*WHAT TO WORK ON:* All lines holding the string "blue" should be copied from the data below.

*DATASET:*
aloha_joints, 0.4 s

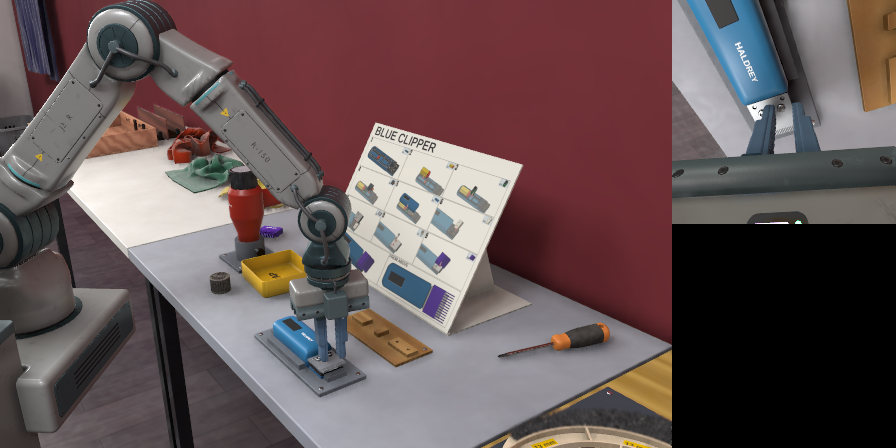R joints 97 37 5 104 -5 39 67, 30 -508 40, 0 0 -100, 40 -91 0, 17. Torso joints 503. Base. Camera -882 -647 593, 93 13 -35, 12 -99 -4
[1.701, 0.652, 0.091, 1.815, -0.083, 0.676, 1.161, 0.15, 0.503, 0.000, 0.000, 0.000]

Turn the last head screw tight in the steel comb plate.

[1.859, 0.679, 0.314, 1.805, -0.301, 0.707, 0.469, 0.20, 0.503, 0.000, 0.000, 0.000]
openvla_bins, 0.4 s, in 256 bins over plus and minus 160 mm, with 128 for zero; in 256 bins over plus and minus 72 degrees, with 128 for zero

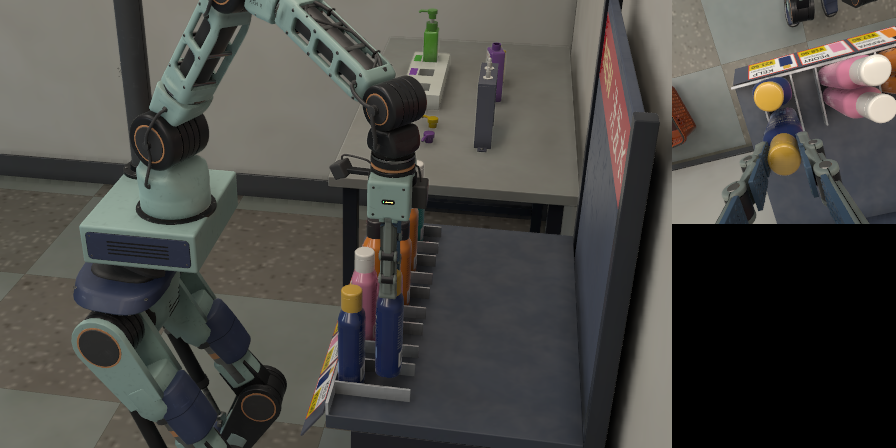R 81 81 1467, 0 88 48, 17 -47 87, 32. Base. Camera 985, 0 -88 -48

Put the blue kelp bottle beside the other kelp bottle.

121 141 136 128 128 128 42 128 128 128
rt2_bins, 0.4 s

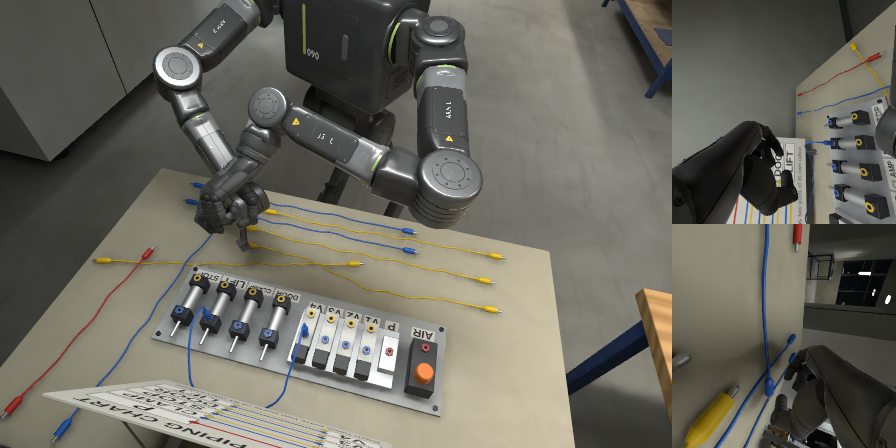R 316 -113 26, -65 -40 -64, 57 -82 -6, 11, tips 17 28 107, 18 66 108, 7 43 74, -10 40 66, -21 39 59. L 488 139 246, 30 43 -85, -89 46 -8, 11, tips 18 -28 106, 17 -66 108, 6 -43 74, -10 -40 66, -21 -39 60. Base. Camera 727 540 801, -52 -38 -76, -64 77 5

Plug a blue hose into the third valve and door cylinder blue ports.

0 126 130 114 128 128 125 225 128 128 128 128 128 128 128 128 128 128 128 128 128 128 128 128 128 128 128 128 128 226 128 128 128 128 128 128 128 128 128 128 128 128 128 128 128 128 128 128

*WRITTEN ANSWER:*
Put the blue kelp bottle beside the other kelp bottle.
Plug a blue hose into the third valve and door cylinder blue ports.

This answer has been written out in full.